More than 2M Clinical Pathology patients potentially affected by data breach

Clinical Pathology Laboratories said about 2.2 million patients’ personal information may have been compromised following a data breach at billings collections firm American Medical Collection Agency (AMCA) — the same one that affected LabCorp and Quest Diagnostics patients.

Continue Reading Below

The lab testing company said patients’ names, addresses, phone numbers, dates of birth, dates of service, balance and treatment provider information may have been impacted in the AMCA data breach, which the firm discovered in March.

About 34,500 patients were notified that their credit card and banking information may have been compromised.

“CPL takes the security of its patients' information very seriously, including the security of data handled by vendors. As a result of the investigation, CPL is no longer using AMCA for collection efforts,” the company said in a news release.

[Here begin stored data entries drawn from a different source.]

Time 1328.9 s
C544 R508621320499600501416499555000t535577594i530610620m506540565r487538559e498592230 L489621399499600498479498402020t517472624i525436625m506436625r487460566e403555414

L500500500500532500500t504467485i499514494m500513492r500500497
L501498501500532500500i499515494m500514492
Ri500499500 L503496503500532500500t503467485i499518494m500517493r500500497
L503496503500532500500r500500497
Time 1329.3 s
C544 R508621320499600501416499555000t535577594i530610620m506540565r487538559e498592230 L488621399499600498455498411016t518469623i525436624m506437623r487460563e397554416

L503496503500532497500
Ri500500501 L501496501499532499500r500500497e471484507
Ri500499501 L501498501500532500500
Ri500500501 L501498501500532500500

AMCA, which CPL and other labs use to process payments, notified the lab about the data breach in May after an investigation was conducted. CPL said it did not immediately notify its patients about the incident because there was not enough information provided on the impact.

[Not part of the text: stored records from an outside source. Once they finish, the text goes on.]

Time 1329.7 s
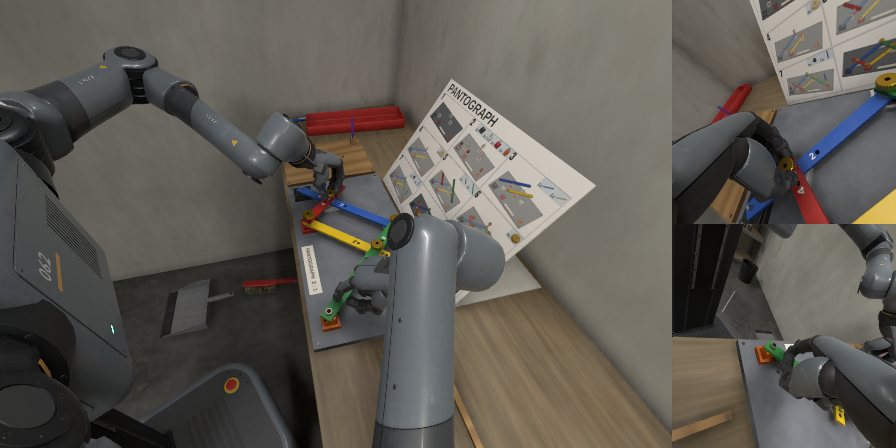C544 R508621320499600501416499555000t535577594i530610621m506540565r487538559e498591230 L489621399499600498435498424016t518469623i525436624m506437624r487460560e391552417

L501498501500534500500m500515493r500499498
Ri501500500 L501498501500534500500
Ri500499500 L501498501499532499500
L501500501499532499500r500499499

“AMCA has advised CPL that its patient's social security numbers were not involved in the incident. CPL does not provide AMCA healthcare records such as laboratory results and clinical history,” the lab said in a news release.

The billings collections firm filed for bankruptcy after LabCorp and Quest Diagnostics announced millions of patients’ personal information may have been compromised due to a data breach at the company.

Quest Diagnostics said about 11.9 million patients’ information, including Social Security numbers and credit card information, may have been potentially affected by the AMCA breach. A day later, LabCorp notified its customers that 7.7 million people may have been compromised.


LabCorp said it did not provide AMCA with patients’ lab results and Social Security numbers and insurance information was not stored in the firm’s system.